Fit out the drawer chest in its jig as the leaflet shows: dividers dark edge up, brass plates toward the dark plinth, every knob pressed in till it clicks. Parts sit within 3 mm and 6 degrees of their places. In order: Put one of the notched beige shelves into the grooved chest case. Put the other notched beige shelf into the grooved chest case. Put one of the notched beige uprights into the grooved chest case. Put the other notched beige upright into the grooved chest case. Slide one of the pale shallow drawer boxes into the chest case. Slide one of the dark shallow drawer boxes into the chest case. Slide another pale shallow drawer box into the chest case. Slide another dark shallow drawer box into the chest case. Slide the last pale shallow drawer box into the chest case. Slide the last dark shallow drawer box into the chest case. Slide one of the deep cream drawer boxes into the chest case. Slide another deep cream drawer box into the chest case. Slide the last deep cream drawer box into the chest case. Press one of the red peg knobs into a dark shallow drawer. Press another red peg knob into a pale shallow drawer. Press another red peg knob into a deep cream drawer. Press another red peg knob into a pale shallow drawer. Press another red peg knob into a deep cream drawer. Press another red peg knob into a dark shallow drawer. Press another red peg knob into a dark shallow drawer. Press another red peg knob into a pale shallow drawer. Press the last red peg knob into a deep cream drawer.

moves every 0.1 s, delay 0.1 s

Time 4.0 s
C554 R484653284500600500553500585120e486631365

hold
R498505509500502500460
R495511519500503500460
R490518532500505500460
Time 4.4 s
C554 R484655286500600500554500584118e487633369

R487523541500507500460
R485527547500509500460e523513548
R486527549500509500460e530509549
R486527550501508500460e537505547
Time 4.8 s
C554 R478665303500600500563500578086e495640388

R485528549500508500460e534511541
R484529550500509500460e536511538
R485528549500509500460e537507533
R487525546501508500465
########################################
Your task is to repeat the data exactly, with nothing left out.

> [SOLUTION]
Fit out the drawer chest in its jig as the leaflet shows: dividers dark edge up, brass plates toward the dark plinth, every knob pressed in till it clicks. Parts sit within 3 mm and 6 degrees of their places. In order: Put one of the notched beige shelves into the grooved chest case. Put the other notched beige shelf into the grooved chest case. Put one of the notched beige uprights into the grooved chest case. Put the other notched beige upright into the grooved chest case. Slide one of the pale shallow drawer boxes into the chest case. Slide one of the dark shallow drawer boxes into the chest case. Slide another pale shallow drawer box into the chest case. Slide another dark shallow drawer box into the chest case. Slide the last pale shallow drawer box into the chest case. Slide the last dark shallow drawer box into the chest case. Slide one of the deep cream drawer boxes into the chest case. Slide another deep cream drawer box into the chest case. Slide the last deep cream drawer box into the chest case. Press one of the red peg knobs into a dark shallow drawer. Press another red peg knob into a pale shallow drawer. Press another red peg knob into a deep cream drawer. Press another red peg knob into a pale shallow drawer. Press another red peg knob into a deep cream drawer. Press another red peg knob into a dark shallow drawer. Press another red peg knob into a dark shallow drawer. Press another red peg knob into a pale shallow drawer. Press the last red peg knob into a deep cream drawer.

moves every 0.1 s, delay 0.1 s

Time 4.0 s
C554 R484653284500600500553500585120e486631365

hold
R498505509500502500460
R495511519500503500460
R490518532500505500460
Time 4.4 s
C554 R484655286500600500554500584118e487633369

R487523541500507500460
R485527547500509500460e523513548
R486527549500509500460e530509549
R486527550501508500460e537505547
Time 4.8 s
C554 R478665303500600500563500578086e495640388

R485528549500508500460e534511541
R484529550500509500460e536511538
R485528549500509500460e537507533
R487525546501508500465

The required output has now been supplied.